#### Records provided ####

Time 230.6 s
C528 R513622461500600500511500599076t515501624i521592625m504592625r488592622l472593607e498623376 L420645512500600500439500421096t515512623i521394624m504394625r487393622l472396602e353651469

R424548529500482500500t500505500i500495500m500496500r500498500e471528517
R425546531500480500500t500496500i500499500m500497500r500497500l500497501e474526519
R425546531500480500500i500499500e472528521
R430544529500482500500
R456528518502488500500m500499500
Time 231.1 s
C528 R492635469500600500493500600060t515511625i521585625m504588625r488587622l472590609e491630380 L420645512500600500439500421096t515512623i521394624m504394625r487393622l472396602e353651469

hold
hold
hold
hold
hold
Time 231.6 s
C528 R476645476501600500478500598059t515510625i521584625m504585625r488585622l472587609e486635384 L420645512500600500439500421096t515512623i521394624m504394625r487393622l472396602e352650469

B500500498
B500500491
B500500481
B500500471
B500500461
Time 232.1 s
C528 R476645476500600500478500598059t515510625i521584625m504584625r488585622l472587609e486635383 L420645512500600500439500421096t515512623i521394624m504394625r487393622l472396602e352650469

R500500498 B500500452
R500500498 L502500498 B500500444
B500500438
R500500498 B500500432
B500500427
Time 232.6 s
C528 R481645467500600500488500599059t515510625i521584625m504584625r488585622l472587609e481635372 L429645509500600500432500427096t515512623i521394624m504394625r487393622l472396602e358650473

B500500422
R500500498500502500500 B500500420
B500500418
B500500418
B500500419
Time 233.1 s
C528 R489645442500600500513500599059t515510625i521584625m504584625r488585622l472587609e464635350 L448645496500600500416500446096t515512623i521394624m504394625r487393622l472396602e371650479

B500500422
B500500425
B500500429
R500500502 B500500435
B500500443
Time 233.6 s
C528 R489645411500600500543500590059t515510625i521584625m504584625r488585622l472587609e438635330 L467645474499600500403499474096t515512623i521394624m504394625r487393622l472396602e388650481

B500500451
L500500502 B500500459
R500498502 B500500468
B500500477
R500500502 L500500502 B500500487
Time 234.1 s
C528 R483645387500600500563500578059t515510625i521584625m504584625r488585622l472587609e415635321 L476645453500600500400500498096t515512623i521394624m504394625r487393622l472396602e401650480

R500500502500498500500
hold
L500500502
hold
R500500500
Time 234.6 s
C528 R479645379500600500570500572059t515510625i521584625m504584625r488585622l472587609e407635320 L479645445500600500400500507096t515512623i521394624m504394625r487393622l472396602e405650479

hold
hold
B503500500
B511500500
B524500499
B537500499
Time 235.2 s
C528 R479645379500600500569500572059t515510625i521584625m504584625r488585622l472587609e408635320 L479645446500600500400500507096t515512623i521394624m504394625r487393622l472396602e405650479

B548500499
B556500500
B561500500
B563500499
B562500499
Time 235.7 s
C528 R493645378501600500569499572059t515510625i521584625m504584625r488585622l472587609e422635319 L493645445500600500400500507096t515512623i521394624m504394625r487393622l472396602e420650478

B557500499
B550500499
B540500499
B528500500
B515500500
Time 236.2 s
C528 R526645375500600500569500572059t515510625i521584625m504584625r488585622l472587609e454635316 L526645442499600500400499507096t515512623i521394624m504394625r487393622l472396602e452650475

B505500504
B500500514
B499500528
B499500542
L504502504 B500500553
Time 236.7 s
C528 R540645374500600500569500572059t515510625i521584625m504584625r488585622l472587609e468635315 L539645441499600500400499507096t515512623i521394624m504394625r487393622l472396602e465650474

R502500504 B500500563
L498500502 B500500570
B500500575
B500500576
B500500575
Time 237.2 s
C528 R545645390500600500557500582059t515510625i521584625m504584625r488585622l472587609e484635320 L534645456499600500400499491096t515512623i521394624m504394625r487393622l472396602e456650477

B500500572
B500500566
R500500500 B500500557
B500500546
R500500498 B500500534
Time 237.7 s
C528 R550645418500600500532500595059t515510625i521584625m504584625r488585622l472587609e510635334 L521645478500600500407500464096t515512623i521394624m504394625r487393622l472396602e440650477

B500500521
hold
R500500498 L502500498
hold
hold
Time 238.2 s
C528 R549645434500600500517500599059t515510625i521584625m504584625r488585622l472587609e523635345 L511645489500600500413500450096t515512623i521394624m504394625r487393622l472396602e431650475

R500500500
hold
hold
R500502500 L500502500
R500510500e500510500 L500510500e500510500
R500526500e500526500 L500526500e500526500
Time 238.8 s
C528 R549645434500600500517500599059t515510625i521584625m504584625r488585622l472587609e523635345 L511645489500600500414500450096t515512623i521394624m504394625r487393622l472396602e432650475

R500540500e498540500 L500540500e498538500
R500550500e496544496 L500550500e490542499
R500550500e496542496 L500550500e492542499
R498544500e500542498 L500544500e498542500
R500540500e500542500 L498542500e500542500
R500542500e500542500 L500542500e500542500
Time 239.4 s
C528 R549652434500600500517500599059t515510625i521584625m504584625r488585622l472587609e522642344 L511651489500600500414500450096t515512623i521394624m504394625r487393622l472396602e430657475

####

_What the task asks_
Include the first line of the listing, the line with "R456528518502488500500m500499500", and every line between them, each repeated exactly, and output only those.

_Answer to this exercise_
Time 230.6 s
C528 R513622461500600500511500599076t515501624i521592625m504592625r488592622l472593607e498623376 L420645512500600500439500421096t515512623i521394624m504394625r487393622l472396602e353651469

R424548529500482500500t500505500i500495500m500496500r500498500e471528517
R425546531500480500500t500496500i500499500m500497500r500497500l500497501e474526519
R425546531500480500500i500499500e472528521
R430544529500482500500
R456528518502488500500m500499500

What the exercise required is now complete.